Quoted for truth. An independent, government commission with no connection to any of the political needs that drove any part of this concluded that the case should be reopened because there were serious indicators that there was a miscarriage of justice.

The dead giveaway would have been the trial was held in Belgium on a US Military base. Why?
posted by Ironmouth at 8:04 AM on May 21, 2012 [1 favorite]


Well, technically, it was actually a former U.S. military base (in the Netherlands), and that was agreed between Gadaffi and Westminster...

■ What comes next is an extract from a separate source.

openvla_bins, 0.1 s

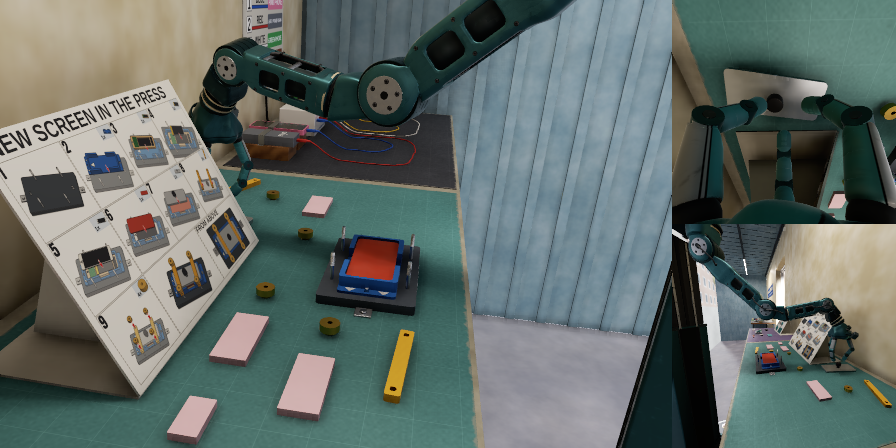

The more interesting fact around the Camp Zeist trial is that the guy who came up with it was Robert Black QC [Chair in Scots Law at Edinburgh]. He was born, raised, and educated in Lockerbie (and nearby Dumfries). He was also pushing for the appeal:
In an interview with The Scotsman on 1 November 2005 Professor Black said Megrahi's conviction was "the most disgraceful miscarriage of justice in Scotland for 100 years." He vowed to continue his fight to have the case brought back to the appeal courts. "I have written about this and nobody is interested," Black said. "Every lawyer who has ... read the judgment says 'this is nonsense'. It is nonsense. It really distresses me; I won't let it go."
Now, sometimes people do pull a Pauling in their area of expertise, but it should definitely provide pause for thought. Especially, as if he isn't guilty then those who were got away with it; aided and abetted in part by those who pushed the verdict through with dodgy evidence and testimony. It may be that he was guilty, but method matters, not just results.